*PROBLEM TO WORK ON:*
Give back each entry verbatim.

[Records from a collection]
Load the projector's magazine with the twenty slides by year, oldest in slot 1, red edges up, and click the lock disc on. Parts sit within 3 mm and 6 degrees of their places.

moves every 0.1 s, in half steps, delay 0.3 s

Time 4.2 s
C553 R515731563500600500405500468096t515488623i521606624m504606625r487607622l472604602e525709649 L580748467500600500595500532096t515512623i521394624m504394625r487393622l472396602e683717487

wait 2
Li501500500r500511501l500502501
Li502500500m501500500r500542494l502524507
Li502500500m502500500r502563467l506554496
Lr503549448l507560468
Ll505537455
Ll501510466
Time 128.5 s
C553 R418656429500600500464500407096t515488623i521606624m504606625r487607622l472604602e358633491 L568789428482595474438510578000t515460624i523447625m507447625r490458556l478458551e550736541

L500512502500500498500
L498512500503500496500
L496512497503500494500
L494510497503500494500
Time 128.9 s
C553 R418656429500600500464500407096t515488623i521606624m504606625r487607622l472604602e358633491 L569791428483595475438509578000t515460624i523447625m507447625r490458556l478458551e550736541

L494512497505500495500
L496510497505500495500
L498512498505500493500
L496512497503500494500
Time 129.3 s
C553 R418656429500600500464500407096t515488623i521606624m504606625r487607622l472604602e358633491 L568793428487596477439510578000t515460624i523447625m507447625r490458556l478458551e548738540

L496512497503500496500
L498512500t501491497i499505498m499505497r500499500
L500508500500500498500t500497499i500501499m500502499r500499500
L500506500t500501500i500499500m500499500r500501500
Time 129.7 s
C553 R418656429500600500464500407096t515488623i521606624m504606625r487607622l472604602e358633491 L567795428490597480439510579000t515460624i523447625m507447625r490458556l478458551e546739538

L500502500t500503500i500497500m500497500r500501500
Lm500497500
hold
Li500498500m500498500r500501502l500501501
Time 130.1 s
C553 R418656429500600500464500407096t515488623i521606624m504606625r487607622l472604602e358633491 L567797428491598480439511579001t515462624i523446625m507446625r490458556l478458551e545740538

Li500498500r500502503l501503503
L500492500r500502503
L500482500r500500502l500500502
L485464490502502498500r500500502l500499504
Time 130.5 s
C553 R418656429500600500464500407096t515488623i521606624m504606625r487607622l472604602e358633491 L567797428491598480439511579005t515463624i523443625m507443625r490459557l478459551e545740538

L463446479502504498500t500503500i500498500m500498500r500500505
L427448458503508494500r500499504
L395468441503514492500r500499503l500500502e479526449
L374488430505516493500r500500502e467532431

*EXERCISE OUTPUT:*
Load the projector's magazine with the twenty slides by year, oldest in slot 1, red edges up, and click the lock disc on. Parts sit within 3 mm and 6 degrees of their places.

moves every 0.1 s, in half steps, delay 0.3 s

Time 4.2 s
C553 R515731563500600500405500468096t515488623i521606624m504606625r487607622l472604602e525709649 L580748467500600500595500532096t515512623i521394624m504394625r487393622l472396602e683717487

wait 2
Li501500500r500511501l500502501
Li502500500m501500500r500542494l502524507
Li502500500m502500500r502563467l506554496
Lr503549448l507560468
Ll505537455
Ll501510466
Time 128.5 s
C553 R418656429500600500464500407096t515488623i521606624m504606625r487607622l472604602e358633491 L568789428482595474438510578000t515460624i523447625m507447625r490458556l478458551e550736541

L500512502500500498500
L498512500503500496500
L496512497503500494500
L494510497503500494500
Time 128.9 s
C553 R418656429500600500464500407096t515488623i521606624m504606625r487607622l472604602e358633491 L569791428483595475438509578000t515460624i523447625m507447625r490458556l478458551e550736541

L494512497505500495500
L496510497505500495500
L498512498505500493500
L496512497503500494500
Time 129.3 s
C553 R418656429500600500464500407096t515488623i521606624m504606625r487607622l472604602e358633491 L568793428487596477439510578000t515460624i523447625m507447625r490458556l478458551e548738540

L496512497503500496500
L498512500t501491497i499505498m499505497r500499500
L500508500500500498500t500497499i500501499m500502499r500499500
L500506500t500501500i500499500m500499500r500501500
Time 129.7 s
C553 R418656429500600500464500407096t515488623i521606624m504606625r487607622l472604602e358633491 L567795428490597480439510579000t515460624i523447625m507447625r490458556l478458551e546739538

L500502500t500503500i500497500m500497500r500501500
Lm500497500
hold
Li500498500m500498500r500501502l500501501
Time 130.1 s
C553 R418656429500600500464500407096t515488623i521606624m504606625r487607622l472604602e358633491 L567797428491598480439511579001t515462624i523446625m507446625r490458556l478458551e545740538

Li500498500r500502503l501503503
L500492500r500502503
L500482500r500500502l500500502
L485464490502502498500r500500502l500499504
Time 130.5 s
C553 R418656429500600500464500407096t515488623i521606624m504606625r487607622l472604602e358633491 L567797428491598480439511579005t515463624i523443625m507443625r490459557l478459551e545740538

L463446479502504498500t500503500i500498500m500498500r500500505
L427448458503508494500r500499504
L395468441503514492500r500499503l500500502e479526449
L374488430505516493500r500500502e467532431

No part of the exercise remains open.